Still, the moments in which I can’t imagine singing multiply. I’ve been returning, when this feeling surfaces, to the stanza of Miller’s poem, when “Merry’s voice mixed in / too low begins to wail:———-—
…It was building,
she explains, it was Vietnam. It was
Dr. King. It was seeing all those people
shot in the streets.
Miller tells us that in the beginning, Merry was just warming up, “easily scaling the notes.” But “when she / sings It’s just a shot away for the second time / on shot her voice begins to break.” Eventually, “her voice cracks into a scream at the center, / a sound like a police whistle / or a bomb piercing the atmosphere.” It’s the fracture in her voice, “terror, black smoke, / grief impossible to turn away from,” that lends it power. It’s the break she can’t prevent in the face of anguish and rage that lets it rend the fabric of time and travel through the decades, piercing and forceful, to us in 2025.
That Dorothy Day quote about the power of our thoughts, words, and deeds ends: “No one has the right to sit down and feel hopeless. There is too much work to be done.”
When I first read that line, if I’m honest, I felt a little resentful, petulant even, toward the journalist and radical Catholic activist whose good work helped bring me to church: Really, Dorothy? No one has the right to feel hopeless? So much in the world is literally on fire: communities bombed and burning, acres of hillside neighborhoods blazing into ash. But I think I was reading it wrong. It’s not an admonition against hopelessness, exhaustion, or grief but a reminder, in the face of that feeling, to do our best not to sit down and fall silent. To remember pain as a sign of something powerful and good still breathing inside us, and to sing out: Because we can. Because we must. Persistence, when we hurt, stumble, stutter, and falter is another act of devotion to the crack in the voice and how far it can carry.
Nobody but nobody loves a sad song like my father. I now realize that this was what united so much of the music he played over the car stereo: Portuguese fado, wailing and fated; Pavarotti holding a loud, desperate, impossible note; Jason Molina almost whispering “being in love means you are completely broken” from a studio somewhere outside Glasgow just before the millennium dawned.
In 1 Kings, Elijah hears the voice of God: “After the wind, an earthquake…and after the earthquake a fire…and after the fire a still, small voice,” which is where God dwells, whispering to us. Our bodies recognize the sound. Inside us the infinite creates an infinitesimal motion and urges us to answer. Note by heartbroken note, my father was teaching us how. How to keep going in the face of disaster or terror, not in denial or deference, but in voicing what comes after it: sorrow, solidarity, survival.
Mary Margaret Alvarado tells of Willie Johnson playing “Dark Was the Night, Cold Was the Ground” with a knife on a slide guitar “like no one ever has before or since.” His singing is mortal and imperfect.
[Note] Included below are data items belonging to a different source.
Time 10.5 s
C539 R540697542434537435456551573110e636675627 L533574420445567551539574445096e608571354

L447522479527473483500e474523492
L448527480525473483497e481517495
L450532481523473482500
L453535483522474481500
And so, I know, also necessarily in some part divine. “He moans and cries” and, throughout time and space, scores of people raise their voices in return: humming in basements and choir lofts, childhood bedrooms and the backseats of sedans. Chanting in the streets. Murmuring in classrooms. Praying in temples. Attesting in court. Chattering around a table. Calling to one another across a whole range of distances: with pleas and questions, stories and songs. We’re made for this, to raise our voices and find one another, in times of boredom and bafflement, joy and lamentation, just as God finds us. Even in the pitch dark. Even and especially when the hymn cracks on the high notes. The voices rising from these pages reassure me, echoing on.